- Born: February 1913 Johannesburg, South Africa
- Died: October 1981 (aged 68) London, England
- Citizenship: South Africa
- Occupation: Lawyer Activist
- Spouse: Mervyn Lazar

= Ruth Hayman =

Lawyer and anti-apartheid campaigner

Ruth Hayman (1913 - 1981) was a lawyer and anti-apartheid campaigner. She was one of the first women in South Africa to qualify as an attorney. Through the Black Sash organisation, Hayman offered free legal advice to many people, usually women, who had approached the Black Sash Advice Centre in Johannesburg, and often appeared herself in court to represent them. She also defended the anti-apartheid activists Walter and Adelaine Hain, parents of the British Cabinet Minister Peter Hain.

Her activities brought her into direct opposition with the National Party government, and on 22 April 1966 she was served with a "banning order" under the Suppression of Communism Act and placed under house arrest.

"This banning was, according to Sydney Kentridge,
'inexplicable save on the assumption that it was a punishment for her
professional work' ('Legal Aid and Political Trials' in Legal Aid in South Africa (1974) 215).
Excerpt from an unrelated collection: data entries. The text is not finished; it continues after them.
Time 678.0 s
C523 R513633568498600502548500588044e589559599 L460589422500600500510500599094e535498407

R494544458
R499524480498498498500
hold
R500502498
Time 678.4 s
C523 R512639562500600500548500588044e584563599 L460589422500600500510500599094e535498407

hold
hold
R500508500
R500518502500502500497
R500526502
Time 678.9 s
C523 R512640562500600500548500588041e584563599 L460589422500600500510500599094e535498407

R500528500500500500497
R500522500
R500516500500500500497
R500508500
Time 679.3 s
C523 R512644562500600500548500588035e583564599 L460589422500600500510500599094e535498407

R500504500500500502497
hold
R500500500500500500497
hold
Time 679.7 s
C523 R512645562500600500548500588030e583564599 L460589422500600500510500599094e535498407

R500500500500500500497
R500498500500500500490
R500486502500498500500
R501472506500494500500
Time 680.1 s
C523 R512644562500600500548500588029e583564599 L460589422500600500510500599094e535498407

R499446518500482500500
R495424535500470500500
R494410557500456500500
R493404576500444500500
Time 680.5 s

The Transvaal Law Society refused to come to her aid. This sent out a clear message to attorneys."
(Dugard, J., 2004, p508)

Hayman moved to London, with her husband, Mervyn Lazar, in 1968, and was a pioneer in the field of teaching English as a second language. In 1977 she was one of the founders of the National Association for the Teaching of English as a Second Language to Adults. Now renamed as NATECLA. The Ruth Hayman Trust, set up in her memory, gives small personal grants to support the education and training of adults who live in the United Kingdom and whose first language is not English.

She was born in Johannesburg, South Africa in February 1913, and died in London, England in October 1981.